- Education: Southern Methodist University Simon Fraser University University of Arizona
- Occupations: Anthropologist and professor

= Natalie Munro =

American anthropologist

Natalie Munro is an American anthropologist and professor, specializing in zooarchaeology, the study of animal remains found at archaeological sites. She is known for her research on the critical transition from hunter-gatherer to agrarian societies, which took place between 15,000 and 7,500 years ago. Munro's work primarily focuses on early human communities in southwest Asia, particularly in Israel, Turkey, and Greece.

== Education ==
Munro studied at the Southern Methodist University, where she initially majored in biology. During her junior year, she took her first anthropology courses, which prompted her to switch her major to anthropology, later specializing in zooarchaeology. She graduated with an MA from Simon Fraser University and a PhD from University of Arizona.

== Career ==
Munro's research examines the time period when societies transitioned from hunter-gatherer to agrarian lifestyles, a shift that had significant impacts on human health, the environment, population size, private property, social stratification, inequality, and organized religion. By analyzing animal remains, Munro can reconstruct human behavior, shedding light on the reasons behind the adoption of agriculture and animal domestication.

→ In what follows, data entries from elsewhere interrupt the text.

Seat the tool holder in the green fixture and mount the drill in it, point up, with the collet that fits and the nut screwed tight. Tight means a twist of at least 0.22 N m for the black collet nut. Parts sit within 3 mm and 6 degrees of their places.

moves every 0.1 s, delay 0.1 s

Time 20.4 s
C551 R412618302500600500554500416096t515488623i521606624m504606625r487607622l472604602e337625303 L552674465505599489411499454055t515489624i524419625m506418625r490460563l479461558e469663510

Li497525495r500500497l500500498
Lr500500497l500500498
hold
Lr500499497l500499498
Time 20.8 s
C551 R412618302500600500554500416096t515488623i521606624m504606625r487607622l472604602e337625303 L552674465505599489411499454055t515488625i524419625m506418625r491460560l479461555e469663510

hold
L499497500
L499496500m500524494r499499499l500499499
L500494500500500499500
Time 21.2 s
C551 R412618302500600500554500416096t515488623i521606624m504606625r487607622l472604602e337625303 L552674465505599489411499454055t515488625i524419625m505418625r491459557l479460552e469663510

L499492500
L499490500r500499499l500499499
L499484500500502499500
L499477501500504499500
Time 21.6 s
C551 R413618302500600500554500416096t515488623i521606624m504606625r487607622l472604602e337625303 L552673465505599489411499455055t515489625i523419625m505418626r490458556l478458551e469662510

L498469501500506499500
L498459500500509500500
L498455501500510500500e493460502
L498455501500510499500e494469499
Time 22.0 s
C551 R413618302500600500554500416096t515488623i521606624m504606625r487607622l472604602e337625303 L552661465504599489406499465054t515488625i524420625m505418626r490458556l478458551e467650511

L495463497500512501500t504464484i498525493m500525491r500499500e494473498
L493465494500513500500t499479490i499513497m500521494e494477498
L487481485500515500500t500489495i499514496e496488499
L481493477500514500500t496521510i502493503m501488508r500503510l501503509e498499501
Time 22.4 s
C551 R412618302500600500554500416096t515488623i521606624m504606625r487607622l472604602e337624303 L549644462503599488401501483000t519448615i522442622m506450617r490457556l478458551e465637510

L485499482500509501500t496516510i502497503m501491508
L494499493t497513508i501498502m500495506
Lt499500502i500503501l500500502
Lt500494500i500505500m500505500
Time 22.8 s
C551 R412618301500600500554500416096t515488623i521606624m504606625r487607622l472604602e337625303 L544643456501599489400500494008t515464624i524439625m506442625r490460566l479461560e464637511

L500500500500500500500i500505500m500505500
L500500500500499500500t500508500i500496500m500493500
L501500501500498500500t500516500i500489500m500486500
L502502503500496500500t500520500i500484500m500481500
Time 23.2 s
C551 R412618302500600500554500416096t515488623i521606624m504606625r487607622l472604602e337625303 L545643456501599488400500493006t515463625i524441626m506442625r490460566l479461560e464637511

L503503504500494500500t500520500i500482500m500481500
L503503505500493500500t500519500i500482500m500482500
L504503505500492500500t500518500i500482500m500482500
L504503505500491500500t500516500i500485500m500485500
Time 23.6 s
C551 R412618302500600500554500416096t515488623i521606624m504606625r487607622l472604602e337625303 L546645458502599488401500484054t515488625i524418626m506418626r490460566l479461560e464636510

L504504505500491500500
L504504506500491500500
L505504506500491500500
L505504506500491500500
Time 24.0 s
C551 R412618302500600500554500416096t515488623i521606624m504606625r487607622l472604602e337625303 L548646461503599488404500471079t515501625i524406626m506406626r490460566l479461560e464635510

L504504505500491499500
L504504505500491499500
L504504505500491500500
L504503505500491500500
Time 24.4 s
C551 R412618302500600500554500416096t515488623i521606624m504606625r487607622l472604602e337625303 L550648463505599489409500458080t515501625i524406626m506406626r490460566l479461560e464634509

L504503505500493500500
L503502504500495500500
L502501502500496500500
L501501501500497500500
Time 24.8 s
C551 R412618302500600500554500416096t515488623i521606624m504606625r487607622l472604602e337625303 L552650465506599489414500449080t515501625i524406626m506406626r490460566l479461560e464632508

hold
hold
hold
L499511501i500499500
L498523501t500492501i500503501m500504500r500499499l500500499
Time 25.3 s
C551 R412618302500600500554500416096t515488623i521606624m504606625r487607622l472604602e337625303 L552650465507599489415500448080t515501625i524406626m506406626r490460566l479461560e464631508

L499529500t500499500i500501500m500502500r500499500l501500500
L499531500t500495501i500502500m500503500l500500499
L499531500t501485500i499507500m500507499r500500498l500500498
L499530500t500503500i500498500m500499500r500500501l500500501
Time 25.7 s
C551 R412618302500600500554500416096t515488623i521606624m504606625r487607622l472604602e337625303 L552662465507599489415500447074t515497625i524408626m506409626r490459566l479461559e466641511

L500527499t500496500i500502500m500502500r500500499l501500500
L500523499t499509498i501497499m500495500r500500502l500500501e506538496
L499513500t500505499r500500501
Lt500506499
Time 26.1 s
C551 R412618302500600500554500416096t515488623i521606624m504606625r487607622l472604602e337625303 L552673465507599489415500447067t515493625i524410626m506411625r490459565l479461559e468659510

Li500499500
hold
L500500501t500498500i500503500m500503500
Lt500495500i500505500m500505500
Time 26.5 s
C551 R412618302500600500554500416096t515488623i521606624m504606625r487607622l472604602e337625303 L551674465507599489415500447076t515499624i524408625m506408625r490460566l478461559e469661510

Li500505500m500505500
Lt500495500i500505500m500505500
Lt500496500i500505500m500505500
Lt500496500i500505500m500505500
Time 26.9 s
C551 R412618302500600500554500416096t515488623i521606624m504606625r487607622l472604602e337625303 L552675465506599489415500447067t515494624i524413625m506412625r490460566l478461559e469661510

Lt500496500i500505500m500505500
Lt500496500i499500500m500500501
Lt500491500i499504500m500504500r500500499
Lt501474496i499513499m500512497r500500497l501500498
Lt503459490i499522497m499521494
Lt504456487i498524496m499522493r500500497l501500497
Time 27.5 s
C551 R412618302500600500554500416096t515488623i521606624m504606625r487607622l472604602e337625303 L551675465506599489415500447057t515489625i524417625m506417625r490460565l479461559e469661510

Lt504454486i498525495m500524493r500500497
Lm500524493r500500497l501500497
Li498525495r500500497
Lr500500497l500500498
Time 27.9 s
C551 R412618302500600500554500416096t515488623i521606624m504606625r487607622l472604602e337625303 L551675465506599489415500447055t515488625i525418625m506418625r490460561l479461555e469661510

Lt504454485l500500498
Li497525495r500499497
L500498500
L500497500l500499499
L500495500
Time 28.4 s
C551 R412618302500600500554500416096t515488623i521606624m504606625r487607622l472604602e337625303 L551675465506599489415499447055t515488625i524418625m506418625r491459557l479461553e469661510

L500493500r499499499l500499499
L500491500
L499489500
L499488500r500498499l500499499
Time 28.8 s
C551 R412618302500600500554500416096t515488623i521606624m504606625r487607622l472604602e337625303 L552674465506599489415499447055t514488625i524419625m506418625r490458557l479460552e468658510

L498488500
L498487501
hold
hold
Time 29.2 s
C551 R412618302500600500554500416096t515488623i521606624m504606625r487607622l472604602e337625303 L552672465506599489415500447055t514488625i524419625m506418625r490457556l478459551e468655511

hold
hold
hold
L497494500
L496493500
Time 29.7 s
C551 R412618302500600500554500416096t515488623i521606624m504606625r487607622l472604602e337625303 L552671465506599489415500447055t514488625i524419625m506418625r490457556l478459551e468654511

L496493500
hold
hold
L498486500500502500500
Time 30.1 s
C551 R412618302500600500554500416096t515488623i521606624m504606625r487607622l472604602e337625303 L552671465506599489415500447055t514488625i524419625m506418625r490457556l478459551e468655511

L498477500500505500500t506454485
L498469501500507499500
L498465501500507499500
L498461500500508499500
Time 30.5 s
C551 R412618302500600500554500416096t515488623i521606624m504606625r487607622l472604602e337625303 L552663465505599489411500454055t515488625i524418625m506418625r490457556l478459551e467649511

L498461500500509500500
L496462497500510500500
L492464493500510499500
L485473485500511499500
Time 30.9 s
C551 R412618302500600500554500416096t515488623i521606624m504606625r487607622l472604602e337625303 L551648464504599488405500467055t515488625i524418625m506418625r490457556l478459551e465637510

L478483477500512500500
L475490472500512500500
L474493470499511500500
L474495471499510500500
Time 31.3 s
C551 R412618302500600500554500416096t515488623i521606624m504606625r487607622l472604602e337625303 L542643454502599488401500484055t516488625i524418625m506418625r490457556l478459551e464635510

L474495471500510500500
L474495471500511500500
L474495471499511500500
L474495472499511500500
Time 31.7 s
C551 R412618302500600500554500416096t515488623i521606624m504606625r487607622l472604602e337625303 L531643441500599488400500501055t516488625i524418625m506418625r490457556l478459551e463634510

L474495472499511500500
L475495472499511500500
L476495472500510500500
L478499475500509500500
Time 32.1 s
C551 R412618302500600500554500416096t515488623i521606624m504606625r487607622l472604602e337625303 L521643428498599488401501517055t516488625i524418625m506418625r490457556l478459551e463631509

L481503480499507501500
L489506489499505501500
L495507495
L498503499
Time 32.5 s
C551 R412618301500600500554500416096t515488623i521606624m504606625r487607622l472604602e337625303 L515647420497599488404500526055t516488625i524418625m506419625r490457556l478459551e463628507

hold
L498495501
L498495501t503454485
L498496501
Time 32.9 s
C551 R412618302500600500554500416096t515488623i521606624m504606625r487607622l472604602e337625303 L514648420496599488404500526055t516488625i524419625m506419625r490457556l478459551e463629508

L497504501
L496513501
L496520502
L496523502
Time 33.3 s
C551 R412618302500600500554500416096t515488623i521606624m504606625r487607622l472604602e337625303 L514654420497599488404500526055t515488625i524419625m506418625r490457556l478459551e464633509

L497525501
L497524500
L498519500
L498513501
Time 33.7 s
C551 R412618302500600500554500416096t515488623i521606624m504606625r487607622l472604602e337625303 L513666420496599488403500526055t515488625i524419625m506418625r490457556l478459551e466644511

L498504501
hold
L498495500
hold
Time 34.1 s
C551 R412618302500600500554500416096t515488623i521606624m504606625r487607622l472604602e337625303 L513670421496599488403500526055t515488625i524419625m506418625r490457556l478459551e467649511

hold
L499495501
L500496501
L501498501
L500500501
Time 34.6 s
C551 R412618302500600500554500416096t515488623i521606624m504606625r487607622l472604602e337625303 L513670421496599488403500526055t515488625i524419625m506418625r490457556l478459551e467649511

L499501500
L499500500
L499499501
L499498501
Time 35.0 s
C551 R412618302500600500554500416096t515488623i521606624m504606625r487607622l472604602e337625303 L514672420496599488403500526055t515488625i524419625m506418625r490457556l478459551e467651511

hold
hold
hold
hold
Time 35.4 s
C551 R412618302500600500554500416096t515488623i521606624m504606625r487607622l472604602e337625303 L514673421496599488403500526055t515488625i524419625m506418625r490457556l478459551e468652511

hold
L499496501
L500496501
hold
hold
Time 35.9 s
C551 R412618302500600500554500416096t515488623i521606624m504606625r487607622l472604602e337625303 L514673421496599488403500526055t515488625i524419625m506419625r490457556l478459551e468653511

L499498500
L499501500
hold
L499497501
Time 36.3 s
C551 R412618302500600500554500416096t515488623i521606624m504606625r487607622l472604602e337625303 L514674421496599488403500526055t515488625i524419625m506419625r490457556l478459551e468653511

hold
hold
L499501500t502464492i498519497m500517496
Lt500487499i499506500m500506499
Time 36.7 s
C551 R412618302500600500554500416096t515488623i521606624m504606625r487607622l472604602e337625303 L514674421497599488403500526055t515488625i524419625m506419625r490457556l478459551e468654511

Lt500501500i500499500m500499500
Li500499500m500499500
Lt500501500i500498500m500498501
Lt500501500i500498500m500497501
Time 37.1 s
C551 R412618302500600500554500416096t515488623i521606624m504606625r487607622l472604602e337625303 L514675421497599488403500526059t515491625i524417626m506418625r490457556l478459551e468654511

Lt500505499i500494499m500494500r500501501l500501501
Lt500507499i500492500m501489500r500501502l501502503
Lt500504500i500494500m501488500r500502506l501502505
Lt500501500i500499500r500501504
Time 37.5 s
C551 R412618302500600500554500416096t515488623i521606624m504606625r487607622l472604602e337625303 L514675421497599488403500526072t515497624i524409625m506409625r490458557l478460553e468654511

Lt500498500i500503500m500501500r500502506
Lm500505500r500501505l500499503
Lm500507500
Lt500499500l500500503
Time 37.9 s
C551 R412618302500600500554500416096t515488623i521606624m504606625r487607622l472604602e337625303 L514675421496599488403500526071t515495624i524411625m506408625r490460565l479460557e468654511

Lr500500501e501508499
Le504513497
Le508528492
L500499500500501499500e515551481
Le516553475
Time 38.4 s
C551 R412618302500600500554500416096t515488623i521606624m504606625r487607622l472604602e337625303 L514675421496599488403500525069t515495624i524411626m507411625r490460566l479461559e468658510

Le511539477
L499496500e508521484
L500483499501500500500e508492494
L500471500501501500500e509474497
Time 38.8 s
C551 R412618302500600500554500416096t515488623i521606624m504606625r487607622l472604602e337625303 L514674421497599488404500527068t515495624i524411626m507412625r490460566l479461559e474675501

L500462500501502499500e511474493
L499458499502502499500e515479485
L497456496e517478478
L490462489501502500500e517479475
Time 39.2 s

Munro primarily works in southwest Asia, where agriculture first emerged approximately 10,000 years ago. Her work has contributed to understanding the early stirrings of animal management and the complex story of human history, challenging previous views that agriculture and animal husbandry arose exclusively in southeastern Anatolia.

Her research encompasses two main archaeological projects: one in Israel, focusing on the period just before agriculture began, and another in Turkey, examining early Neolithic communities that were settling down and domesticating animals more formally.

=== Research contributions ===
Munro's work has provided evidence that contradicts an earlier view that agriculture and animal husbandry arose exclusively in an area of southeastern Anatolia and spread outward from there. Instead, her findings suggest that early experimentation with agricultural practices occurred in diverse geographic areas, contributing to a more complex understanding of human history.

Through her research, Munro has studied early fishing techniques, community organization, sharing practices, hygiene, and rituals. Her work in Turkey has revealed the contrast between neighboring communities at the same historical time, with one village showing evidence of a more settled-down society with early agricultural practices and the other resembling earlier hunter-gatherers.